Hay olores que te transportan directamente a momentos felices. El de unas magdalenas caseras recién horneadas es, sin duda, uno de ellos. Y si además llevan ralladura de limón y lima, el aroma cítrico que llena la cocina es pura alegría.
Estas magdalenas de limón y lima son suaves, tiernas y con una miga esponjosa que se consigue gracias al reposo de la masa durante toda la noche. Son perfectas para acompañar el café de la mañana, una merienda en familia o para regalar un pedacito de cariño casero.
Además, son muy fáciles de preparar y no necesitan ingredientes complicados.
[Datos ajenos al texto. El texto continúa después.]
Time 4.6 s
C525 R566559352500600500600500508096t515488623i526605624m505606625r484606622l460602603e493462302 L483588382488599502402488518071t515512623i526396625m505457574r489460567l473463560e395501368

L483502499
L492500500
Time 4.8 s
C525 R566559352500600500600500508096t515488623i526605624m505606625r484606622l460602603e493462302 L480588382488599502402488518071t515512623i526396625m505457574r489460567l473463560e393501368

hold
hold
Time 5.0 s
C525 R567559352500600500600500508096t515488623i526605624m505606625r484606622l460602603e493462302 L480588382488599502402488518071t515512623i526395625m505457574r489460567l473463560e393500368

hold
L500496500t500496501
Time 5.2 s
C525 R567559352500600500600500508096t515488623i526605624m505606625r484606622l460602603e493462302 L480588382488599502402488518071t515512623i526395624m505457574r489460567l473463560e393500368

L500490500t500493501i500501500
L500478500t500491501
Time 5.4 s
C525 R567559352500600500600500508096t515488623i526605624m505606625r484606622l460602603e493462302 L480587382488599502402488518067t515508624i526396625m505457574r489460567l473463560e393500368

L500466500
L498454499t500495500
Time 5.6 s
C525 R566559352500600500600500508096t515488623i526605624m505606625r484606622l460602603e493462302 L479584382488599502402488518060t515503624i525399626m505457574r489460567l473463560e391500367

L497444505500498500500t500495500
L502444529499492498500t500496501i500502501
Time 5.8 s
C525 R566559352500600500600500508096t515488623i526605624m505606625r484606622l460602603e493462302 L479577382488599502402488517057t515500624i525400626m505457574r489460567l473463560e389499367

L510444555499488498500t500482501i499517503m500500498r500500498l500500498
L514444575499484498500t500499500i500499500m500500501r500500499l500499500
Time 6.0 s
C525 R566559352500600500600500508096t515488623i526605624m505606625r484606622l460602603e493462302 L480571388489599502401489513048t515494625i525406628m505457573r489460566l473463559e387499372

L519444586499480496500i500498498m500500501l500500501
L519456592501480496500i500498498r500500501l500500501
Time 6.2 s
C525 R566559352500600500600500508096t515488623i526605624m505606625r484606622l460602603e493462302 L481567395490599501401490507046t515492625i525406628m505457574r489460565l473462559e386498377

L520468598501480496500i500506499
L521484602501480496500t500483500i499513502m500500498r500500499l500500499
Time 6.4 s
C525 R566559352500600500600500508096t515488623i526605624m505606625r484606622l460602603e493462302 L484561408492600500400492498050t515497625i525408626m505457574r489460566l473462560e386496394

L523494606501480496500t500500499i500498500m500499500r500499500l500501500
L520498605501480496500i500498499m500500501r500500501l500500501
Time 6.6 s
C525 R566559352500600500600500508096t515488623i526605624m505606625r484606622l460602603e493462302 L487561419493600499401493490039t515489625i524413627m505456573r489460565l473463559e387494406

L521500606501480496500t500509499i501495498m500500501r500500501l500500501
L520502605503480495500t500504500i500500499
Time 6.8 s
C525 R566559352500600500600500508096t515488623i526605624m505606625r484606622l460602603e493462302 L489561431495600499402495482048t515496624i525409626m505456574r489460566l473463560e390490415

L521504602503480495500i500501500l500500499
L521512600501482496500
Un poco de paciencia (y una buena ralladura de cítricos) es todo lo que hace falta para conseguir ese sabor auténtico de siempre.

🛒 Ingredientes (para 12 unidades)
2 huevos M y 1 clara
175 g de azúcar blanquilla
190 g de aceite de girasol
Ralladura de 1 limón y 1 lima (solo la parte blanca)
60 ml de bebida de nuez (o leche normal)
210 g de harina de repostería
7 g de impulsor químico (tipo Royal)
3 g de sal
Azúcar para espolvorear
👩🍳 Preparación paso a paso
Preparar los ingredientes secos
Tamiza la harina junto con el impulsor químico y la sal. Reserva.
Batir los huevos y el azúcar
En un bol grande, bate los huevos con el azúcar hasta que tripliquen su volumen. Puedes usar varillas eléctricas para conseguir una textura aireada y ligera.
Incorporar el aceite
Sin dejar de batir, añade el aceite poco a poco, en forma de hilo fino, para mantener el aire en la mezcla.
Aromatizar
Agrega la ralladura de limón y lima. Si prefieres, puedes usar solo limón, pero la combinación de ambos da un punto de frescor increíble.
Añadir la bebida de nuez (o leche)
Bate ligeramente para integrar.
Integrar los secos
Incorpora la mezcla de harina en dos tandas, batiendo solo lo justo para que se integre. No sobrebatas, para mantener la esponjosidad.
Reposo en frío
Tapa el bol con film transparente y deja reposar la masa en el frigorífico toda la noche. Este paso es la clave para que las magdalenas suban bien y tengan ese copete tan bonito.
Horneado
Precalienta el horno a 220 °C, calor arriba y abajo.
Rellena las cápsulas de magdalenas hasta ¾ partes de su capacidad, espolvorea con azúcar blanquilla y hornea 5 minutos a 220 °C.
Luego, baja la temperatura a 180 °C y hornea unos 9–10 minutos más, hasta que estén doradas y al pinchar con un palillo salga limpio.
Enfriar y disfrutar
Deja enfriar sobre una rejilla… si puedes resistirte al aroma irresistible que saldrá del horno.

🌿 Un clásico que no falla
Estas magdalenas son el ejemplo perfecto de cómo las recetas sencillas pueden convertirse en las más especiales.
Su textura ligera, su perfume cítrico y ese toque dulce en la superficie las hacen irresistibles. Y lo mejor: aguantan perfectamente un par de días en una lata metálica o frasco hermético, aunque probablemente desaparezcan antes.
☕ Consejo de acompañamiento
Nada como disfrutar estas magdalenas con un café recién hecho, un té verde con menta o un vaso de leche vegetal bien fría.